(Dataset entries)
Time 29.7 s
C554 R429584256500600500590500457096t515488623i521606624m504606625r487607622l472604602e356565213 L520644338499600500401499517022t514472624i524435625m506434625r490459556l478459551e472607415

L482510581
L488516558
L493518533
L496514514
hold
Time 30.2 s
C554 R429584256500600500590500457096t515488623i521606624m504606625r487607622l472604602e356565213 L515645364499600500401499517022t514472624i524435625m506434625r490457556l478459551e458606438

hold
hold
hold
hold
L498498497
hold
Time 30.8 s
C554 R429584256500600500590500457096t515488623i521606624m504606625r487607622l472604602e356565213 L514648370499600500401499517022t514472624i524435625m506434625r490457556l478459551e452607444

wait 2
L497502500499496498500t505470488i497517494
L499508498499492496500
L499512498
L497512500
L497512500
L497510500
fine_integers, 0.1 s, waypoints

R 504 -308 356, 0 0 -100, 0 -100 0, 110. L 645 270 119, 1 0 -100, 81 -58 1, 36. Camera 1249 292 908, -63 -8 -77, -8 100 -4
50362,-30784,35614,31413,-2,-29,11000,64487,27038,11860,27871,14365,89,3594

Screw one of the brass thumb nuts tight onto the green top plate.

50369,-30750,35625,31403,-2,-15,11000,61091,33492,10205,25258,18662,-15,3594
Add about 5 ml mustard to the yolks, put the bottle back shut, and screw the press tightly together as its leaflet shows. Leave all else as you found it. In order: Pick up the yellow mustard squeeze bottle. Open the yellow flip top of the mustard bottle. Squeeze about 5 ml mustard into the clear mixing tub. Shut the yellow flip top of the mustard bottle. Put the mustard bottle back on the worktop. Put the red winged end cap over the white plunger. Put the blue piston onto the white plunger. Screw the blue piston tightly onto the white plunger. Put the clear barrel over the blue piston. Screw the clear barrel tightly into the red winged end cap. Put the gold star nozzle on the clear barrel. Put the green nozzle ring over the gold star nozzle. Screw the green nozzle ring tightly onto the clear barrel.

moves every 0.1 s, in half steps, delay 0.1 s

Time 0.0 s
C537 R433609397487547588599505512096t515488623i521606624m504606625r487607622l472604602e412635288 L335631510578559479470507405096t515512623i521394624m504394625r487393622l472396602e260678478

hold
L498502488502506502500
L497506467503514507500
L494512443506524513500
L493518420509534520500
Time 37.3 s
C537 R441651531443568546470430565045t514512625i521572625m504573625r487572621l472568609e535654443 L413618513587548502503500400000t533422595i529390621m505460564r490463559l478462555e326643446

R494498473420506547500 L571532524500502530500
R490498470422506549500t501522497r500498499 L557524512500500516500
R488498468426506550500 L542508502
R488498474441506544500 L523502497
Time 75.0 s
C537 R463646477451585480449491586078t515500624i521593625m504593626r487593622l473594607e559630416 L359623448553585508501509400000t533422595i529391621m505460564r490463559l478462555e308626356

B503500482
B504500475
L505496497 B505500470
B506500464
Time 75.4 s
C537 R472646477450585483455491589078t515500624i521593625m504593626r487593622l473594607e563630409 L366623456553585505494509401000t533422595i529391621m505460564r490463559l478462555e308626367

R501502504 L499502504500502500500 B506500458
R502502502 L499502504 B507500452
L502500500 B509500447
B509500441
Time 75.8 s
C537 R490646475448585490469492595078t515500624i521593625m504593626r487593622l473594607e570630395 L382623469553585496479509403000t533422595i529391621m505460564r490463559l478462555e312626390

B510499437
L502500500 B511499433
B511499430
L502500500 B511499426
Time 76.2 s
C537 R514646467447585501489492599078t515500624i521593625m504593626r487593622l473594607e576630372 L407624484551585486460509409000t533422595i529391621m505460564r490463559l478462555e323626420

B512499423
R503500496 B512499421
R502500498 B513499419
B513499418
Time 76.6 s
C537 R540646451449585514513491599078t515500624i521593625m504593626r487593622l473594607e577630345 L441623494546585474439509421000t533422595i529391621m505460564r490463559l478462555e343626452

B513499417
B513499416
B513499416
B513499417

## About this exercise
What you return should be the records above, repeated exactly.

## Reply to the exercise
Time 29.7 s
C554 R429584256500600500590500457096t515488623i521606624m504606625r487607622l472604602e356565213 L520644338499600500401499517022t514472624i524435625m506434625r490459556l478459551e472607415

L482510581
L488516558
L493518533
L496514514
hold
Time 30.2 s
C554 R429584256500600500590500457096t515488623i521606624m504606625r487607622l472604602e356565213 L515645364499600500401499517022t514472624i524435625m506434625r490457556l478459551e458606438

hold
hold
hold
hold
L498498497
hold
Time 30.8 s
C554 R429584256500600500590500457096t515488623i521606624m504606625r487607622l472604602e356565213 L514648370499600500401499517022t514472624i524435625m506434625r490457556l478459551e452607444

wait 2
L497502500499496498500t505470488i497517494
L499508498499492496500
L499512498
L497512500
L497512500
L497510500
fine_integers, 0.1 s, waypoints

R 504 -308 356, 0 0 -100, 0 -100 0, 110. L 645 270 119, 1 0 -100, 81 -58 1, 36. Camera 1249 292 908, -63 -8 -77, -8 100 -4
50362,-30784,35614,31413,-2,-29,11000,64487,27038,11860,27871,14365,89,3594

Screw one of the brass thumb nuts tight onto the green top plate.

50369,-30750,35625,31403,-2,-15,11000,61091,33492,10205,25258,18662,-15,3594
Add about 5 ml mustard to the yolks, put the bottle back shut, and screw the press tightly together as its leaflet shows. Leave all else as you found it. In order: Pick up the yellow mustard squeeze bottle. Open the yellow flip top of the mustard bottle. Squeeze about 5 ml mustard into the clear mixing tub. Shut the yellow flip top of the mustard bottle. Put the mustard bottle back on the worktop. Put the red winged end cap over the white plunger. Put the blue piston onto the white plunger. Screw the blue piston tightly onto the white plunger. Put the clear barrel over the blue piston. Screw the clear barrel tightly into the red winged end cap. Put the gold star nozzle on the clear barrel. Put the green nozzle ring over the gold star nozzle. Screw the green nozzle ring tightly onto the clear barrel.

moves every 0.1 s, in half steps, delay 0.1 s

Time 0.0 s
C537 R433609397487547588599505512096t515488623i521606624m504606625r487607622l472604602e412635288 L335631510578559479470507405096t515512623i521394624m504394625r487393622l472396602e260678478

hold
L498502488502506502500
L497506467503514507500
L494512443506524513500
L493518420509534520500
Time 37.3 s
C537 R441651531443568546470430565045t514512625i521572625m504573625r487572621l472568609e535654443 L413618513587548502503500400000t533422595i529390621m505460564r490463559l478462555e326643446

R494498473420506547500 L571532524500502530500
R490498470422506549500t501522497r500498499 L557524512500500516500
R488498468426506550500 L542508502
R488498474441506544500 L523502497
Time 75.0 s
C537 R463646477451585480449491586078t515500624i521593625m504593626r487593622l473594607e559630416 L359623448553585508501509400000t533422595i529391621m505460564r490463559l478462555e308626356

B503500482
B504500475
L505496497 B505500470
B506500464
Time 75.4 s
C537 R472646477450585483455491589078t515500624i521593625m504593626r487593622l473594607e563630409 L366623456553585505494509401000t533422595i529391621m505460564r490463559l478462555e308626367

R501502504 L499502504500502500500 B506500458
R502502502 L499502504 B507500452
L502500500 B509500447
B509500441
Time 75.8 s
C537 R490646475448585490469492595078t515500624i521593625m504593626r487593622l473594607e570630395 L382623469553585496479509403000t533422595i529391621m505460564r490463559l478462555e312626390

B510499437
L502500500 B511499433
B511499430
L502500500 B511499426
Time 76.2 s
C537 R514646467447585501489492599078t515500624i521593625m504593626r487593622l473594607e576630372 L407624484551585486460509409000t533422595i529391621m505460564r490463559l478462555e323626420

B512499423
R503500496 B512499421
R502500498 B513499419
B513499418
Time 76.6 s
C537 R540646451449585514513491599078t515500624i521593625m504593626r487593622l473594607e577630345 L441623494546585474439509421000t533422595i529391621m505460564r490463559l478462555e343626452

B513499417
B513499416
B513499416
B513499417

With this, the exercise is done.